48-core chips could power mobile devices in five to 10 years, says Intel
Currently, smartphone and tablet computers run on processors that have up to four cores, or brains. As powerful as today's top-of-the-line mobile electronic devices are, what do you think you could do with one operating on a 48-core chip?
That is what Intel is working on at the moment – developing a chip more powerful than what we are even using on desktop computers – and hopes to put it in the hands of consumers in the next five to 10 years, according to Computerworld.
As Justin Rattner, Intel's chief technology officer, told the news source, having that many cores could spread out the tasks each one handles at any given time, drastically improving overall computing power. Individual applications could run on their own dedicated cores, making multitasking significantly easier.
"I think the desire to move to more natural interfaces to make the interaction much more human-like is really going to drive the computational requirements," Rattner said. "Having large numbers of cores to generate very high performance levels is the most energy efficient way to deliver those performance levels."

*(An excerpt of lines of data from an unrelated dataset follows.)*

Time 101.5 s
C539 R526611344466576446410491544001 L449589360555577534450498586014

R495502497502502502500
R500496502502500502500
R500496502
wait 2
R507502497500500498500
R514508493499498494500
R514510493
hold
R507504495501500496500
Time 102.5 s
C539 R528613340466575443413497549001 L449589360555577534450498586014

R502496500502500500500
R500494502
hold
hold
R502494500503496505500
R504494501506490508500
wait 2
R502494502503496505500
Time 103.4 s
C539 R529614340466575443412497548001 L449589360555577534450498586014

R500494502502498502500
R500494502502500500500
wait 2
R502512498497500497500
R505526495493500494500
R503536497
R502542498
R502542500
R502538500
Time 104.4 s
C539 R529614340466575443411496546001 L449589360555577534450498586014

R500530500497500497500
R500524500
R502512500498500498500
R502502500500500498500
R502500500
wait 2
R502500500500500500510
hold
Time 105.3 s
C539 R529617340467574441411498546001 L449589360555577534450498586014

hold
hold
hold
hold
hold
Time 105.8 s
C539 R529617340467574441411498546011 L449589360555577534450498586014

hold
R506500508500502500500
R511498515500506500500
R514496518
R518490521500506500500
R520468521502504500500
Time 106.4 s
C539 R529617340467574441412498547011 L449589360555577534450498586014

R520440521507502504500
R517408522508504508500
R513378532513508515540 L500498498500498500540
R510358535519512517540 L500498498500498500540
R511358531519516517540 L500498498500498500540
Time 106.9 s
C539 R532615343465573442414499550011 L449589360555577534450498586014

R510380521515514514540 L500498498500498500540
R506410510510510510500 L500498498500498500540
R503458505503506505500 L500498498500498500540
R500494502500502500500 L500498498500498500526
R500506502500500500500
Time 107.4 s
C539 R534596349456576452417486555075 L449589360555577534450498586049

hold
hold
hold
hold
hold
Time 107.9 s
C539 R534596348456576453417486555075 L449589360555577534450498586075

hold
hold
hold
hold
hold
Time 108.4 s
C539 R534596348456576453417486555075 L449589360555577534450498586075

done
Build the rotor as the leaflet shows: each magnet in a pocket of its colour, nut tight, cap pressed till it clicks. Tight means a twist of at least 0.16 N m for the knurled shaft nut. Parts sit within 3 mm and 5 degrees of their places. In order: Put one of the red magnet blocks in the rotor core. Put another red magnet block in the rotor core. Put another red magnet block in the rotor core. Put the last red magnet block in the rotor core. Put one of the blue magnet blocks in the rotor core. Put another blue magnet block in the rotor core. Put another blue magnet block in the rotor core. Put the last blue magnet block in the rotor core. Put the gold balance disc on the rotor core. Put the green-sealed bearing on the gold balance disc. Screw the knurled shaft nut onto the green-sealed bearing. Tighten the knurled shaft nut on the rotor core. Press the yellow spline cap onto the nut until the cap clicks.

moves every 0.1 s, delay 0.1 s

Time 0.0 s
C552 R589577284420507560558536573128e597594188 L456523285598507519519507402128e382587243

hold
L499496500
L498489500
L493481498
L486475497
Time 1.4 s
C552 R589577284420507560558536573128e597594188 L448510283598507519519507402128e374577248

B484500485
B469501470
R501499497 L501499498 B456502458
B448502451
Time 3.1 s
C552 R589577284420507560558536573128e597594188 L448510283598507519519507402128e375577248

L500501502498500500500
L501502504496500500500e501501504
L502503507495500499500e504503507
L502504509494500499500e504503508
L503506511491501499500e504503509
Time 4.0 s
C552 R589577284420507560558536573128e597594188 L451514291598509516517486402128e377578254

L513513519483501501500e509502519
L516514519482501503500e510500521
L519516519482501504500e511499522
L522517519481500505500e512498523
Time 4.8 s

As these and other technologies related to mobile electronics continue to forge onward, manufacturing processes must provide the foundation for their success. Innovative methods of joining dissimilar metals and the thermal management of electronics is essential for equipment power to increase while overall size scales downward.
Considering the leaps made in the last decade, it's not unreasonable to think Intel will be able to make a 48-core processor in the next 10 years. If successful, the world of computing could soon resemble that of what we see in science fiction films.